Association of polymorphic variants of genes (HTR2A, MTNR1A, MTNR1B, CLOCK, DRD2) and insomnia in alcohol dependence syndrome

The majority of patients with alcohol dependence syndrome suffer from sleep disorders, particularly insomnia, associated with a number of critical clinical aspects, increased suicide risk, anxiety and depression. The authors of relevant publications indicate associations between polymorphic melatonin genes and melatonin metabolism and symptoms of sleep disorders. However, the literature review failed to reveal any studies on the role of genetic polymorphism of circadian rhythm regulators in sleep disorders in patients with alcohol dependence. Objective : to determine the associations of polymorphic variants of genes HTR2A, MTNR1A, MTNR1B, CLOCK, DRD2 with sleep disorders risk in alcohol dependence syndrome. Patients and methods . 307 patients with alcohol dependence syndrome were screened, including 61 women (21%) and 246 (79%) men (mean age – 41.92±7.9 years).
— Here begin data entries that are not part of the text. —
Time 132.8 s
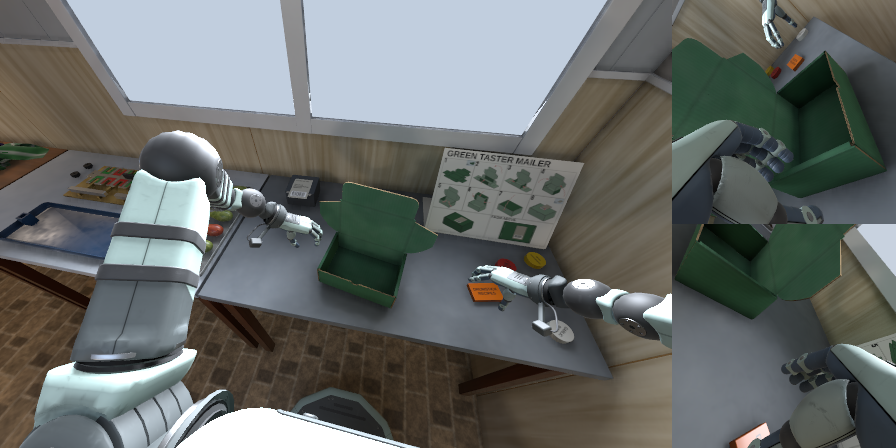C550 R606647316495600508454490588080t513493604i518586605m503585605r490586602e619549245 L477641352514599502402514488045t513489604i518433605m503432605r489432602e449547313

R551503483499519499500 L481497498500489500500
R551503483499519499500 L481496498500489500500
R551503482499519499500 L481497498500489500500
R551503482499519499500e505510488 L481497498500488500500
The presence and severity of sleep disorders were assessed by the Insomnia Severity Index. In addition, 10 ml of venous blood sample was obtained from all participants. Genotyping of single nucleotide variants of HTR2A (rs6313), MTNR1A (rs34532313), MTNR1B (rs10830963), CLOCK (rs1801260), DRD2 (rs1800497) genes was performed using real-time polymerase chain reaction. Statistical analysis of the data was conducted using parametric and nonparametric methods. Results and discussion . The carriage of the *G allele of the polymorphic variant of the MTNR1B (rs10830963) gene, and its genotypes are associated with a greater risk of insomnia than the carriage of *С/*С genotype. The carriage of the *С allele of the polymorphic variant of the CLOCK (rs1801260) gene, as well as the *С/*Т genotype, are associated with the presence of sleep disorders. No associations between polymorphic variants of the HTR2A (rs6313), DRD2 (rs1800497) genes and insomnia risk were detected in patients with alcohol dependence syndrome. Conclusion . The found associations reveal prospects for future research on melatonin's role in the pathophysiology of sleep disorders in patients with alcohol dependence and pathogenetic therapy for insomnia.